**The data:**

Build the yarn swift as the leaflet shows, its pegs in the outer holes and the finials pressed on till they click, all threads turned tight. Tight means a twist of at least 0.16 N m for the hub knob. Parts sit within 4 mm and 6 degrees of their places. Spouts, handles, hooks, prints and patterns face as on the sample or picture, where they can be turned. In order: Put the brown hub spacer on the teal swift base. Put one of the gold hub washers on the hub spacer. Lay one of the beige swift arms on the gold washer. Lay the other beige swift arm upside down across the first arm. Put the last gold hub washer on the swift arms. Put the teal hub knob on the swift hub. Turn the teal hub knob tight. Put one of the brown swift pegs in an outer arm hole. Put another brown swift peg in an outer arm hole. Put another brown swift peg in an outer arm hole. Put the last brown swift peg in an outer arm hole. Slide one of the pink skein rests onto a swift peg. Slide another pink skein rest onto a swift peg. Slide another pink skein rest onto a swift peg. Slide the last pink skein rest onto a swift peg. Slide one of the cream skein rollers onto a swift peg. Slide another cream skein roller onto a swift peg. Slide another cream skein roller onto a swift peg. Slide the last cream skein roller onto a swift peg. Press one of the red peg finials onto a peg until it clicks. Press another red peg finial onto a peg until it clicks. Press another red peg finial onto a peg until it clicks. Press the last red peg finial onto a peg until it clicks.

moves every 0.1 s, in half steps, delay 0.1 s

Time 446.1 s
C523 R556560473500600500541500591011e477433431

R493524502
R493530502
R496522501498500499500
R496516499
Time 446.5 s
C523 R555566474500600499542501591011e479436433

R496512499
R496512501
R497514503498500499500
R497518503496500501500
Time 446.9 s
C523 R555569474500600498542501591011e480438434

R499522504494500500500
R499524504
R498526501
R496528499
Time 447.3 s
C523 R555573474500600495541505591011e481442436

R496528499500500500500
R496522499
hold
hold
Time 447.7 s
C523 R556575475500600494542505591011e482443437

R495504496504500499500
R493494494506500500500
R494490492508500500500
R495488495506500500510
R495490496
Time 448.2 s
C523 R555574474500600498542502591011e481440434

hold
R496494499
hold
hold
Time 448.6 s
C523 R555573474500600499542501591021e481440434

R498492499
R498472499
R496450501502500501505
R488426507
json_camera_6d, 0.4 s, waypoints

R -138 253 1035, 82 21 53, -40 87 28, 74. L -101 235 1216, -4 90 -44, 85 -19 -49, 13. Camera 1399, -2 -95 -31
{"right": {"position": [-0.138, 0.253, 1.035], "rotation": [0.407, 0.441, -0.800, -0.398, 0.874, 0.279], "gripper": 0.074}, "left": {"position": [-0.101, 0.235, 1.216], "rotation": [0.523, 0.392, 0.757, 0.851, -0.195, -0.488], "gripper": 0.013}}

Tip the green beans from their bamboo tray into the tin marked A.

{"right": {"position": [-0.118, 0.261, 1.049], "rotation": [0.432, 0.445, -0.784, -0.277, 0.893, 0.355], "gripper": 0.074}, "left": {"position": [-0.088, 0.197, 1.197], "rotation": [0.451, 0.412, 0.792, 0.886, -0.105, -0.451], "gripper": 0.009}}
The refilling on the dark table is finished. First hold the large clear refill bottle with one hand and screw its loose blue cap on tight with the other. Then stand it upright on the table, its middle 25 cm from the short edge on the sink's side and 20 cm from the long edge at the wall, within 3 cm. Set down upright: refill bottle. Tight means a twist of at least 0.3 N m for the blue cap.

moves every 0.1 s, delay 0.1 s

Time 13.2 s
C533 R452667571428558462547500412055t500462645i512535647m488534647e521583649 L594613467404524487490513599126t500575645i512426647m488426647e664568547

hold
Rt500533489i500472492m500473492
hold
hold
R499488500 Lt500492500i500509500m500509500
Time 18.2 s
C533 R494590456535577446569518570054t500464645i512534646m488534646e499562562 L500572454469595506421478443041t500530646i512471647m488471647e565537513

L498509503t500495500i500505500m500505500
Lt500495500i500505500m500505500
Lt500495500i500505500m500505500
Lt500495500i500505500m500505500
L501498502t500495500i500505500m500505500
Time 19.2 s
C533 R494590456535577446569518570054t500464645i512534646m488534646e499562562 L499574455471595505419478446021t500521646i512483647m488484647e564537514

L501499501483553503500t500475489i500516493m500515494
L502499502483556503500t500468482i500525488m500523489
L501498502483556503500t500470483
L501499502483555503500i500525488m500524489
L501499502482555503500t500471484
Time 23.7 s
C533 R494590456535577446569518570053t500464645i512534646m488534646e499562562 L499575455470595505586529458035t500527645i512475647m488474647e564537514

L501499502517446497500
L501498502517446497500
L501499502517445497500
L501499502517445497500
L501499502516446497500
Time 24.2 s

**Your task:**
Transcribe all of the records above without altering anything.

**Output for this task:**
Build the yarn swift as the leaflet shows, its pegs in the outer holes and the finials pressed on till they click, all threads turned tight. Tight means a twist of at least 0.16 N m for the hub knob. Parts sit within 4 mm and 6 degrees of their places. Spouts, handles, hooks, prints and patterns face as on the sample or picture, where they can be turned. In order: Put the brown hub spacer on the teal swift base. Put one of the gold hub washers on the hub spacer. Lay one of the beige swift arms on the gold washer. Lay the other beige swift arm upside down across the first arm. Put the last gold hub washer on the swift arms. Put the teal hub knob on the swift hub. Turn the teal hub knob tight. Put one of the brown swift pegs in an outer arm hole. Put another brown swift peg in an outer arm hole. Put another brown swift peg in an outer arm hole. Put the last brown swift peg in an outer arm hole. Slide one of the pink skein rests onto a swift peg. Slide another pink skein rest onto a swift peg. Slide another pink skein rest onto a swift peg. Slide the last pink skein rest onto a swift peg. Slide one of the cream skein rollers onto a swift peg. Slide another cream skein roller onto a swift peg. Slide another cream skein roller onto a swift peg. Slide the last cream skein roller onto a swift peg. Press one of the red peg finials onto a peg until it clicks. Press another red peg finial onto a peg until it clicks. Press another red peg finial onto a peg until it clicks. Press the last red peg finial onto a peg until it clicks.

moves every 0.1 s, in half steps, delay 0.1 s

Time 446.1 s
C523 R556560473500600500541500591011e477433431

R493524502
R493530502
R496522501498500499500
R496516499
Time 446.5 s
C523 R555566474500600499542501591011e479436433

R496512499
R496512501
R497514503498500499500
R497518503496500501500
Time 446.9 s
C523 R555569474500600498542501591011e480438434

R499522504494500500500
R499524504
R498526501
R496528499
Time 447.3 s
C523 R555573474500600495541505591011e481442436

R496528499500500500500
R496522499
hold
hold
Time 447.7 s
C523 R556575475500600494542505591011e482443437

R495504496504500499500
R493494494506500500500
R494490492508500500500
R495488495506500500510
R495490496
Time 448.2 s
C523 R555574474500600498542502591011e481440434

hold
R496494499
hold
hold
Time 448.6 s
C523 R555573474500600499542501591021e481440434

R498492499
R498472499
R496450501502500501505
R488426507
json_camera_6d, 0.4 s, waypoints

R -138 253 1035, 82 21 53, -40 87 28, 74. L -101 235 1216, -4 90 -44, 85 -19 -49, 13. Camera 1399, -2 -95 -31
{"right": {"position": [-0.138, 0.253, 1.035], "rotation": [0.407, 0.441, -0.800, -0.398, 0.874, 0.279], "gripper": 0.074}, "left": {"position": [-0.101, 0.235, 1.216], "rotation": [0.523, 0.392, 0.757, 0.851, -0.195, -0.488], "gripper": 0.013}}

Tip the green beans from their bamboo tray into the tin marked A.

{"right": {"position": [-0.118, 0.261, 1.049], "rotation": [0.432, 0.445, -0.784, -0.277, 0.893, 0.355], "gripper": 0.074}, "left": {"position": [-0.088, 0.197, 1.197], "rotation": [0.451, 0.412, 0.792, 0.886, -0.105, -0.451], "gripper": 0.009}}
The refilling on the dark table is finished. First hold the large clear refill bottle with one hand and screw its loose blue cap on tight with the other. Then stand it upright on the table, its middle 25 cm from the short edge on the sink's side and 20 cm from the long edge at the wall, within 3 cm. Set down upright: refill bottle. Tight means a twist of at least 0.3 N m for the blue cap.

moves every 0.1 s, delay 0.1 s

Time 13.2 s
C533 R452667571428558462547500412055t500462645i512535647m488534647e521583649 L594613467404524487490513599126t500575645i512426647m488426647e664568547

hold
Rt500533489i500472492m500473492
hold
hold
R499488500 Lt500492500i500509500m500509500
Time 18.2 s
C533 R494590456535577446569518570054t500464645i512534646m488534646e499562562 L500572454469595506421478443041t500530646i512471647m488471647e565537513

L498509503t500495500i500505500m500505500
Lt500495500i500505500m500505500
Lt500495500i500505500m500505500
Lt500495500i500505500m500505500
L501498502t500495500i500505500m500505500
Time 19.2 s
C533 R494590456535577446569518570054t500464645i512534646m488534646e499562562 L499574455471595505419478446021t500521646i512483647m488484647e564537514

L501499501483553503500t500475489i500516493m500515494
L502499502483556503500t500468482i500525488m500523489
L501498502483556503500t500470483
L501499502483555503500i500525488m500524489
L501499502482555503500t500471484
Time 23.7 s
C533 R494590456535577446569518570053t500464645i512534646m488534646e499562562 L499575455470595505586529458035t500527645i512475647m488474647e564537514

L501499502517446497500
L501498502517446497500
L501499502517445497500
L501499502517445497500
L501499502516446497500
Time 24.2 s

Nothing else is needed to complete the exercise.